Posted: Tue Sep 26, 2006 1:22 pm
by MWRuger
In ancient times, because they lived in such rigid structured cultural conditions, the Dionysustic festivals acted as pressure valve for women. (Conditions for wifes and daughters in ancient Greece amounted essentially to imprisonment) The maenads, or bacchantes, were a group of female devotees who left their homes to roam the wilderness in ecstatic devotion to Dionysus. It was one time a year when they were allowed freedom and some scholars believe that it was this freedom that induced the ecstatic behavior, not mere intoxication.

In many ways, Halloween provides a similar outlet. Most people don’t really believe that on All Hallows Eve the spirits of the dead roam the night and that fell creatures caper in the darkness. But it let’s us pretend, even if it is just for one night, that magic still exists in our adult world and that things that scared us as kids did so rightly. There are things that go bump in the night and the delicious thrill with confronting and accepting them is part of what is great about Halloween.

Modern man, more than any other, needs that sense of wonder. Imagination and all the bright stuff that inhabits that realm needs to be introduced to children so that as adults they will have that experience that Geekmidwinter talks about.

PS. I wouldn’t say I am obsessed with Halloween but I do love it. I admit that I saw Geekmidwinter’s Halloween Village and had to get one of my own. Every year I add a little more creepiness to my decorations.

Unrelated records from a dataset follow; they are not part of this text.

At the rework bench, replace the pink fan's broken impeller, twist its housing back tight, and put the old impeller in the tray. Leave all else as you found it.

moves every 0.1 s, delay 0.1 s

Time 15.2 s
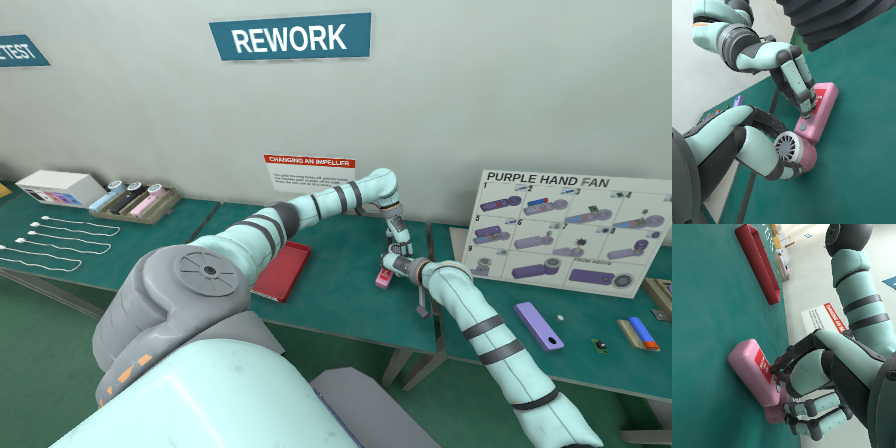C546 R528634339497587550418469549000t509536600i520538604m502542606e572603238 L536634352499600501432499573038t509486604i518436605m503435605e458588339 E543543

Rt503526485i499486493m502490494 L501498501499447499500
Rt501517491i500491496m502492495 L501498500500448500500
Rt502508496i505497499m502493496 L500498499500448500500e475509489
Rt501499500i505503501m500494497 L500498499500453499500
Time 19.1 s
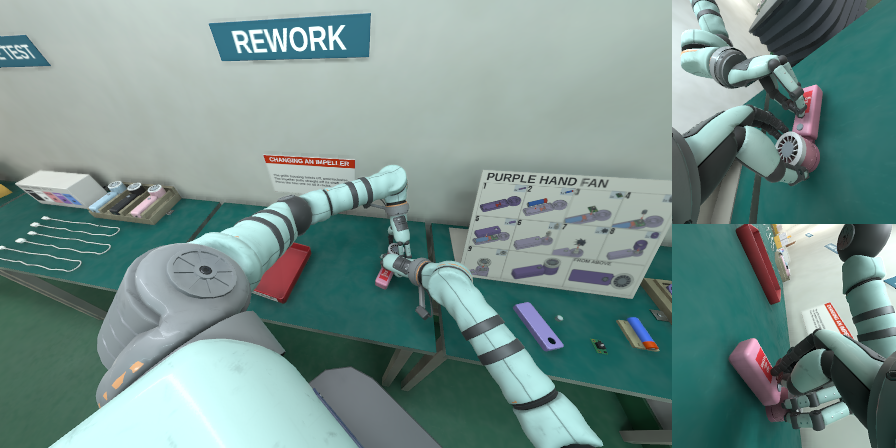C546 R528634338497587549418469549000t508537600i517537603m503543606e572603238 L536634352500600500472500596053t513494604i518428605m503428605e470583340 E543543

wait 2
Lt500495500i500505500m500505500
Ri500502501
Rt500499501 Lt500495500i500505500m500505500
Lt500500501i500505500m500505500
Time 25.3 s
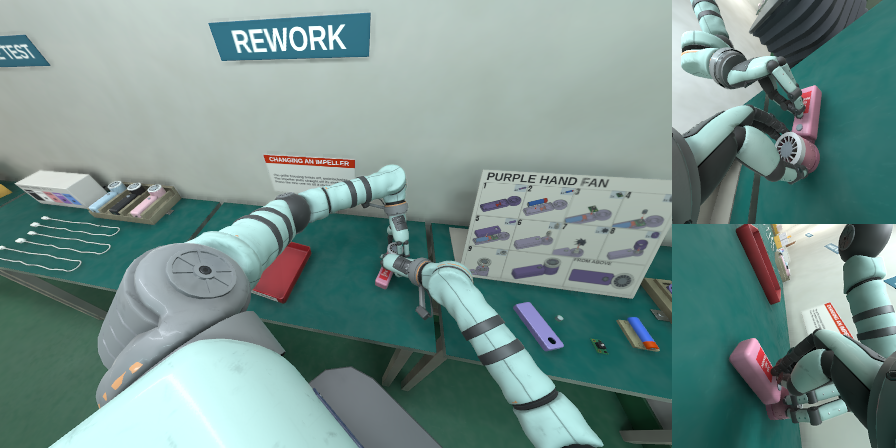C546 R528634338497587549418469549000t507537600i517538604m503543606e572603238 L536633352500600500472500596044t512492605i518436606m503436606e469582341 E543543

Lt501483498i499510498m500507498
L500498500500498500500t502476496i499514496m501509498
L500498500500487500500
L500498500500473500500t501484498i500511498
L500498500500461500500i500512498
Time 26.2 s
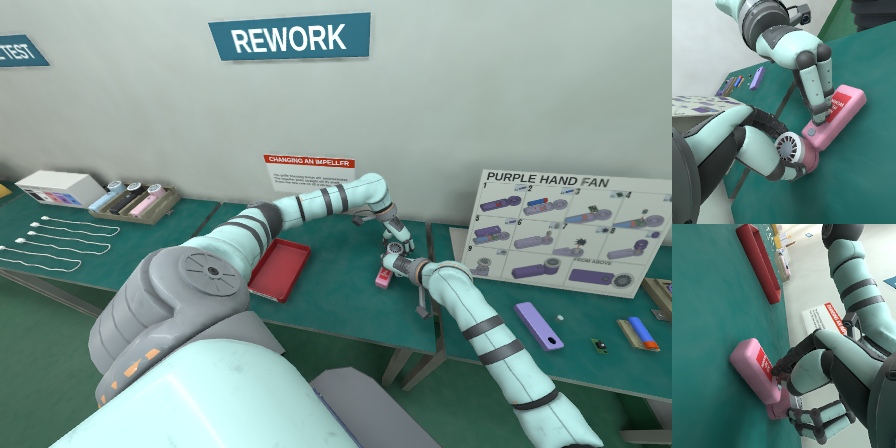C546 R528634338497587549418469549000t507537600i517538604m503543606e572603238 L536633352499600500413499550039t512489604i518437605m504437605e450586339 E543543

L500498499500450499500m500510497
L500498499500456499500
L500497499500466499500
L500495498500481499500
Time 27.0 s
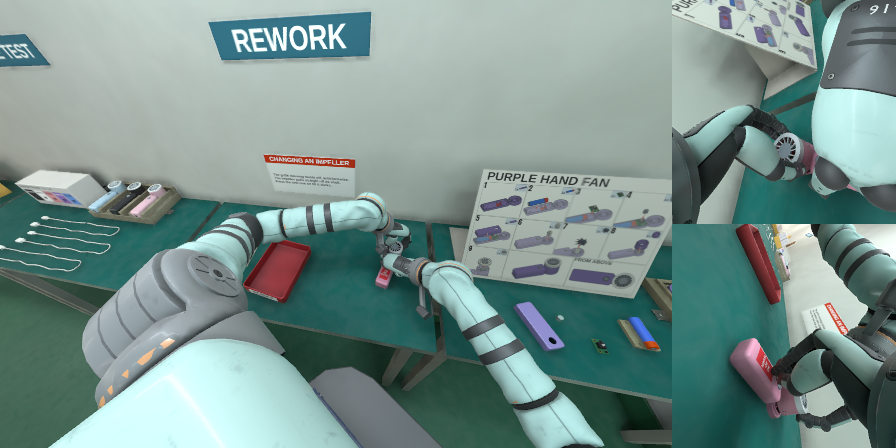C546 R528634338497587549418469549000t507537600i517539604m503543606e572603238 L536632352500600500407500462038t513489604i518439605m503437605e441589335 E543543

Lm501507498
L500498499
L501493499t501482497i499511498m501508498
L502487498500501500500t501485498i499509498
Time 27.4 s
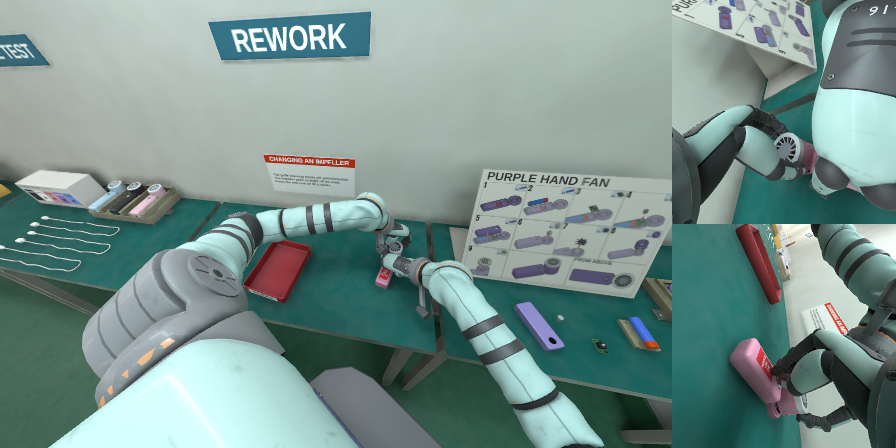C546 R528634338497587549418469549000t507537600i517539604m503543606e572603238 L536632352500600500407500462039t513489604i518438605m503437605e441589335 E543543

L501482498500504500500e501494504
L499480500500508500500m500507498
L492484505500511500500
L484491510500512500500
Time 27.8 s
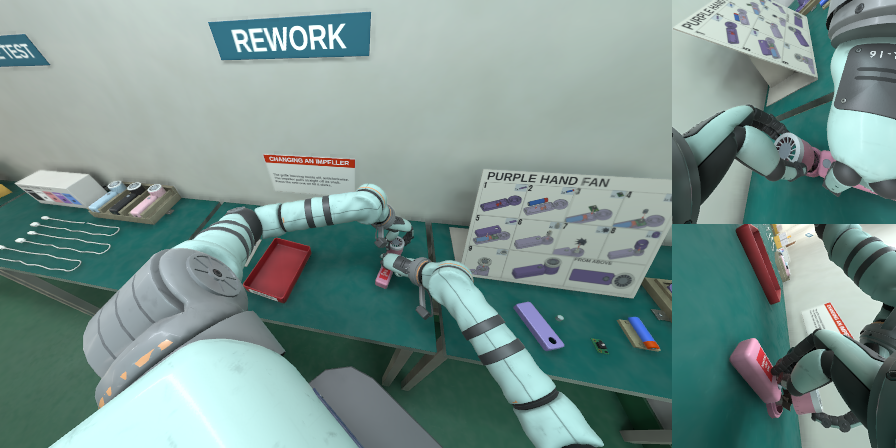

Posted: Tue Sep 26, 2006 1:33 pm
by geekmidwinter
And don't forget to mention the three day wall-to-wall Halloween film festival, mister.

Posted: Tue Sep 26, 2006 1:57 pm
by MWRuger
Guilty.

This is the ninth year of my Film Festival and even though I still have souvenir CD's to make, a voting ballot and a program to do and food to cook, I am already looking forward to the 10th Anniversary for something really special.

Posted: Tue Sep 26, 2006 2:17 pm
by ZOMBIES!!!
I have an obession too. This is my first halloween in my new house and I am super excited. My fiancee and I are dangerous in stores that contain halloween items. I'm happy that she shares the same passion for all hallows eve as me, but we are going to be broke come nov 1. Oh, well, our house will be the most halloweened-up house on the block.